2011: la crisi del capitalismo egemonico

2010. Un anno in cui l’economia mondiale reale è stata gravemente colpita dalla crisi finanziaria. Le economie dei paesi ricchi sono state profondamente indebolite da elevati deficit di bilancio e pesanti debiti nazionali. Molti di essi si sono quindi trovati in una situazione che li ha obbligati a tagliare la spesa pubblica, mettendo in pericolo i programmi sociali. Nel febbraio 2010, un anno dopo l’analisi prospettica del Laboratorio europeo d’anticipazione politica (LEAP) sull’avvenire dell’economia mondiale, si è potuto costatare che “un tale processo è effettivamente in corso: Stati sul bordo della bancarotta, aumento inesorabile della disoccupazione, milioni di persone escluse dalla rete di protezione sociale, riduzione dei salari, soppressione di servizi pubblici, indebolimento del sistema di governance globale (fallimento del vertice di Copenaghen, crescenti contrasti Cina/Usa, ritorno del rischio di conflitto Iran/Israele/Usa, guerra monetaria globale, ecc.)” (LEAP, 2010). Secondo lo stesso rapporto, siamo tuttavia solo all’inizio di questa fase. L’aggravarsi della crisi sistemica globale sarà caratterizzata da un’accelerazione e/o un inasprimento delle cinque fondamentali tendenze negative seguenti:

“- L’esplosione dei deficit pubblici e la conseguente insolvenza del debito degli Stati;

– La collisione fatale del sistema bancario occidentale con l’aumento delle insolvenze e il muro dei debiti arrivati a scadenza;

– L’ineluttabile aumento dei tassi d’interesse;

– Il moltiplicarsi delle situazioni di tensione internazionale;

– La crescente insicurezza sociale”.

Nel Global Europe Anticipation Bulletin N°42, il LEAP ha scelto d’analizzare il “caso greco” perché è emblematico di ciò che ci ha riservato il 2010 e perché illustra perfettamente l’evoluzione dell’informazione sulla crisi mondiale, e cioè una “comunicazione di guerra” tra blocchi d’interesse sempre più conflittuali.
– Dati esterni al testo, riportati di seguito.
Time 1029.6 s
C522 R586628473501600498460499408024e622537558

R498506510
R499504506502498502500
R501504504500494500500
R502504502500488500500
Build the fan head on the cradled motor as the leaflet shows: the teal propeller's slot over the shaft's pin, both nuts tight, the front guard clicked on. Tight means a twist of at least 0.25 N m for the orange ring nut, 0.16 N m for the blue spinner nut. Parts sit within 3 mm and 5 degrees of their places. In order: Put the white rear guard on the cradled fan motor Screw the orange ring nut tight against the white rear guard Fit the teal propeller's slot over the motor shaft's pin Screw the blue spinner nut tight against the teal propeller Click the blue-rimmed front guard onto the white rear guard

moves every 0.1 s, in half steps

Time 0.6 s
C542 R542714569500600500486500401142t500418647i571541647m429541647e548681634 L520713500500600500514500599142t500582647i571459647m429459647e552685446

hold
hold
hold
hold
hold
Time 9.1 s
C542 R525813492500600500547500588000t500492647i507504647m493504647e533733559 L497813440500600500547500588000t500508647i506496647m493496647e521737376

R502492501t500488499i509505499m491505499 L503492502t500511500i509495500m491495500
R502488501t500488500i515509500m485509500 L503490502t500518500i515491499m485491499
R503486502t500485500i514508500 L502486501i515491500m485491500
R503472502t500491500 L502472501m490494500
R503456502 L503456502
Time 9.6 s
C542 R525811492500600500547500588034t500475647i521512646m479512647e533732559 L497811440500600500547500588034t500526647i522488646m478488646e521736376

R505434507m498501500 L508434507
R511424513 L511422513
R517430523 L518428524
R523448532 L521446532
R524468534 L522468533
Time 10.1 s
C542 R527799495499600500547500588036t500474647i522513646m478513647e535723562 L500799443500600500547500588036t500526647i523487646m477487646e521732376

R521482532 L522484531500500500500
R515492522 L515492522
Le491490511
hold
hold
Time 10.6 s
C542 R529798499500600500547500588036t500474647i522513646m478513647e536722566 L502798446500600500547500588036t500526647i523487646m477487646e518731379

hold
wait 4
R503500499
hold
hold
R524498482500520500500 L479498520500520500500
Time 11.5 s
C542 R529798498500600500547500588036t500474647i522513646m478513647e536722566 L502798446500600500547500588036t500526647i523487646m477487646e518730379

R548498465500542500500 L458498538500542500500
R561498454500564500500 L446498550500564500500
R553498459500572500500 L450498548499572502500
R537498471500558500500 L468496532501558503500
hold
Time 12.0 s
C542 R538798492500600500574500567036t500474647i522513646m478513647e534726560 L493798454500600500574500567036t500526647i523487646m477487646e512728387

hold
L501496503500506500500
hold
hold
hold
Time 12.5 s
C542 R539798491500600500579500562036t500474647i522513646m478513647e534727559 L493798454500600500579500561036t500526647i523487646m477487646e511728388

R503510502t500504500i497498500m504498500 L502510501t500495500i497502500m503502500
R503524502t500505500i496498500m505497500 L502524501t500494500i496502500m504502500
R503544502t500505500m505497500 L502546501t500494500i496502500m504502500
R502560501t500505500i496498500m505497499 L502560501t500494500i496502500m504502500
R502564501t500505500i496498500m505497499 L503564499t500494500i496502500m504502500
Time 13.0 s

Si tratta, infatti, di un “must” per riuscire a decifrare l’informazione mondiale dei mesi e degli anni che verranno, la quale sarà un vettore crescente d’operazioni manipolative. (LEAP, 2010)

I. Impoverimento generalizzato e aumento della fame

Questa situazione esercita ed eserciterà un impatto notevole sulle economie dei paesi poveri rendendoli ancora più vulnerabili ai flussi dei prezzi delle materie prime e alle manovre speculative del mercato mondiale. Secondo gli organismi delle Nazioni Uniti aumenterà l’impoverimento di milioni di persone e quindi il numero degli affamati e dei senza-tetto. Secondo la FAO, nel 2010 925 milioni di persone sono vittime di fame cronica, di cui 15 milioni nei paesi ricchi. Secondo la Croce Rossa, più di 827,6 milioni sono costretti a vivere in bidonville senza le minime condizioni sanitarie. (AFP- Ginevra, 2010) Secondo la Conferenza delle Nazioni Unite per il Commercio e lo Sviluppo (CNUCED) “negli ultimi quarant’anni il numero dei paesi molto poveri è raddoppiato passando da 25 nel 1971 a 49 nel 2010, e la stessa cosa è avvenuta per il numero delle persone al di sotto della soglia di povertà a partire dagli anni 80′”. (AFP- Ginevra, 2010) Nel rapporto 2010 sui 49 paesi meno sviluppati del (PMS), la CNUCED afferma che “il modello di sviluppo prevalso fino ad oggi per questi paesi è fallito e deve essere rivisto”. (AFP- Ginevra, 2010)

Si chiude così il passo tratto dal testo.